Higher education officials disagree over whether the male preferences are legally defensible for public and private universities.

The University of Georgia last fall dropped an admissions formula that gave boys extra points over girls after a female student filed a lawsuit claiming the policy was discriminatory. The student, Jennifer Johnson, argued that she was denied admission over less-qualified males because of the policy.

A day after the lawsuit was filed, the university admitted Johnson, but she had already decided to attend another school. Lee Parks, Johnson's attorney, said they are still pursuing the case in federal court to set a legal precedent.

"To me it is the ultimate irony that if women have overcome discrimination to the point where they're now excelling, that we would put in the proverbial glass ceiling and say, 'Don't succeed too much,'" Parks said.

Some students who just endured the competitive admissions season also are turned off by the practice.

"I don't think it's necessarily living up to their reputation," said Marc DeMoss, a senior at Lake Forest High School who's bound for the University of Chicago. "It's kind of hypocritical when they're taking less competitive students over some students who could contribute a lot more."

Still, many admissions officials say it is important to maintain a balance among the sexes because it makes the university more appealing to both sexes, with more lively classroom discussions and social opportunities.

"For the campus experience, I wouldn't want to be so dominant in either gender that it would become sort of a detriment to future students considering us," said Ray Kennelly, dean of admission at DePaul University, where the student body is roughly 60 percent female. "Anytime the balance becomes more extreme, then there's marketing challenges."

Despite the growing concern over imbalances, some admissions leaders hope they don't have to take more drastic measures to boost male enrollments.

"You don't want to start choosing students just based on their gender; that's not fair to anybody," said Michael Thorp, admissions director at Lawrence University in Wisconsin.

At Macalester College, which is about 41 percent male, college officials have thus far opted against offering more financial aid or other benefits to boys in the initial acceptance pool.

The wait list is treated differently because it's traditionally used to help make a student body more diverse—whether that means more oboe players, athletes, minorities or men.

"If we see an imbalance, we go to the wait list and take off mostly men," said Lorne Robinson, dean of admissions and financial aid. Last year, that meant taking 12 boys and six girls from the wait list.

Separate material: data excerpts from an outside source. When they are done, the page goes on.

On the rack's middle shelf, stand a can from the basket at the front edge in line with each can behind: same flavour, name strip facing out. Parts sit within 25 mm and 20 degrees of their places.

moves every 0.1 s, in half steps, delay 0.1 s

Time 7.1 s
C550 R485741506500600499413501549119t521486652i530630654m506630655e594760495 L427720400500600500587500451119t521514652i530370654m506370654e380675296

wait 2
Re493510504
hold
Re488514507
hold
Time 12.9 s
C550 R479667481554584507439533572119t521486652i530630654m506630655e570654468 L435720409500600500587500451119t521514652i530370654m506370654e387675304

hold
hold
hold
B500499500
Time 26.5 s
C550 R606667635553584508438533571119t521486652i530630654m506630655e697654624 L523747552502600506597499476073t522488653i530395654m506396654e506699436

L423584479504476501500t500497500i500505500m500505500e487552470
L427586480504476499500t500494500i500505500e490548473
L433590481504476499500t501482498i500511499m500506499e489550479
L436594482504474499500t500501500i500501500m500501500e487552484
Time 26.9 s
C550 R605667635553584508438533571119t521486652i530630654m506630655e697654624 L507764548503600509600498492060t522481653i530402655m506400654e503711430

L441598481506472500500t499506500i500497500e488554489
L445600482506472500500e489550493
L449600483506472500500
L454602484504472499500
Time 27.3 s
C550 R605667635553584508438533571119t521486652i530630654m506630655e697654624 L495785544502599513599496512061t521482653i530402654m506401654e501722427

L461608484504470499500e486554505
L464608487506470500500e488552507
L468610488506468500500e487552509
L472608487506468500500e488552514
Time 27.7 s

Some argue that admissions officials could avoid all the controversy if they instead attacked the underlying problem of the dwindling numbers of boys. The causes of that trend are still being sorted out, but some say the problem lies in the poor performance of many boys in high school, coupled with the lure of lucrative careers in high-tech fields that don't require college degrees.

"The way to handle this is not to tinker with admissions policies," Miller said. "The way to handle it is by capturing the interest of boys early in their schooling."